Have a problem? Keep it to yourself.



Struggling with something? Figure it out.



I love my family. I love them ALL, which is strange I’m told. In fact, I’m writing this post at my parents’ house, sitting at the same dining room table I used to do my math homework at, talking with my little brother and kind-of, sort-of watching “Flip or Flop”, which is most definitely why this is taking me so long…



And while I love my large family, I am sure that it was this environment that made me a neurotic perfectionist.



I was so scared of failing, that I would avoid doing certain things if I wasn’t positive I would win. I remember winning the math game “Around The World” in the second grade so many times that kids started to call me “unbeatable”, a “genius”. Oh man did I love that. So the moment I knew Paul Kruchoski was going to beat me, I cried. I pretended to be sick. Feeling “dizzy” and “weak”. Yeah, he beat me, I would say, but I was sick…



Flash forward to high school. I was really fast. Running was always easy for me and I could win track events with little to no training at all. I was riding a perfectionist high, being unbeaten in the 800 meters all freshman year and losing only once in the 400 meters. My relay team won State that year and I was awarded Gatorade Rookie of the Year.

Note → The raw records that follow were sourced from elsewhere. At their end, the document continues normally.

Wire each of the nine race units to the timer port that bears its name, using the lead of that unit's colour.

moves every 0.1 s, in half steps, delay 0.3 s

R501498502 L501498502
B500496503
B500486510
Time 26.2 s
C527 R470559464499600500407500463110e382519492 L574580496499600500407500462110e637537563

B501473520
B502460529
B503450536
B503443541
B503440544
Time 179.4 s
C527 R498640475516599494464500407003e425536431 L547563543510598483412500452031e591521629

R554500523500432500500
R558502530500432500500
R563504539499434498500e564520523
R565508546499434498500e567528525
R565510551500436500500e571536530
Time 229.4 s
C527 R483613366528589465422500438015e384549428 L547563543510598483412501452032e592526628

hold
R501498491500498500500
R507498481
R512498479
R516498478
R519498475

Sophomore year the pressure was on. People knew me. My name was in the newspaper. I was ranked one of the top runners in the state. I was invited to exclusive meets in New Mexico and around the country. Slowly I started to crack. The nerves I had before each race would make me physically ill. I would cry almost before every event, thinking I don’t want to do this! What if I lose? My coach would persuade me to run and I would win. But I hated the feeling before the race, the pressure I felt, so much that I started skipping races.

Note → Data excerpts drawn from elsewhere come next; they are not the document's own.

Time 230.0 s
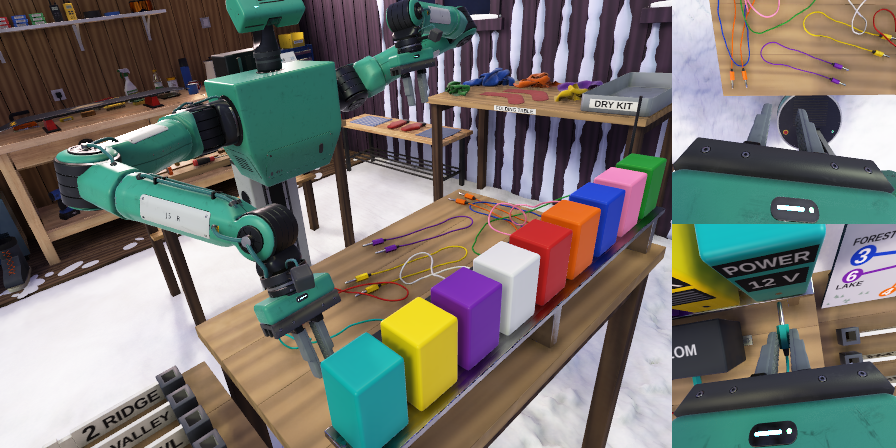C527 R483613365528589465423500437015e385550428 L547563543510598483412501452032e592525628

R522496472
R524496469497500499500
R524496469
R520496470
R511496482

I would pretend to be really sick.



I would invent “family events” that prevented me from going.



I got really involved with the school’s Senate and other activities, jumping at the chance to “unfortunately” be unable to run.



And then I quit.



(Actually, first I got kicked off the team for being at a party with alcohol… then I quit.)

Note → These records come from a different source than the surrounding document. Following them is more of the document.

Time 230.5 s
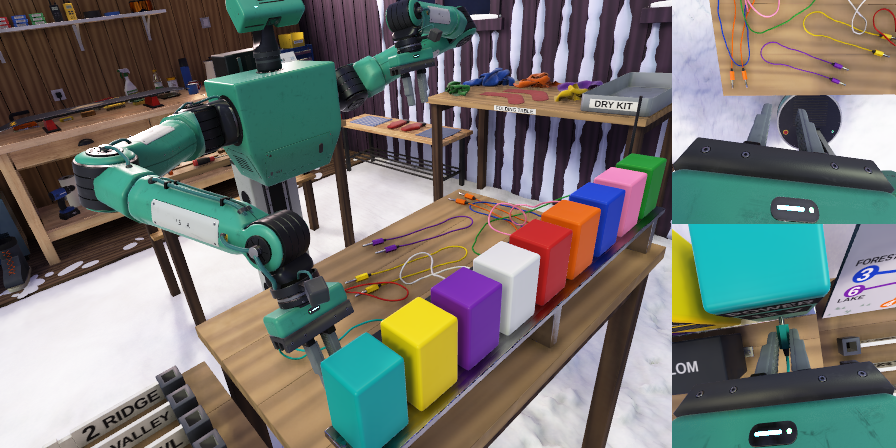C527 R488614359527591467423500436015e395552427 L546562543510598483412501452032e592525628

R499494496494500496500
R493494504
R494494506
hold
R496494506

It was too much pressure for me I realize now. Running and competing at that high level required me to be very vulnerable. It required me to admit that I needed help.



In my mind, the only option was to keep winning, which would require a lot of training and is, of course, completely impossible (Ronda Rousey can explain that well… TEAM HOLLY HOLM! 505 REPRESENT!)



So in order to avoid failure, I avoided track altogether.



My sixteen year-old self thought I was a genius.



Soon, I started avoiding a lot of things altogether in order to prevent failure.



As a kid my dream was to win an Olympic gold medal for soccer. As the competition increased in high school and I started encountering better and better players, I began to struggle. I definitely was no longer the best player on the field. Could I have chosen to work hard and keep trying? Of course. Would that have meant risking failure? Definitely. So what did I do? I stopped pretending to care. I would drink a lot, partying with my friends through the night, show up to summer training at 7:00am and do what I could. I no longer had dreams of going pro - that was much too risky.



I graduated high school with straight A’s in the Top Twenty of my class. I received a full-ride scholarship to the University of New Mexico. My sisters paved the way at college, never bringing home anything less than a 4.0 GPA (and, yes, we all lived at home during college… again, we are oddly close.)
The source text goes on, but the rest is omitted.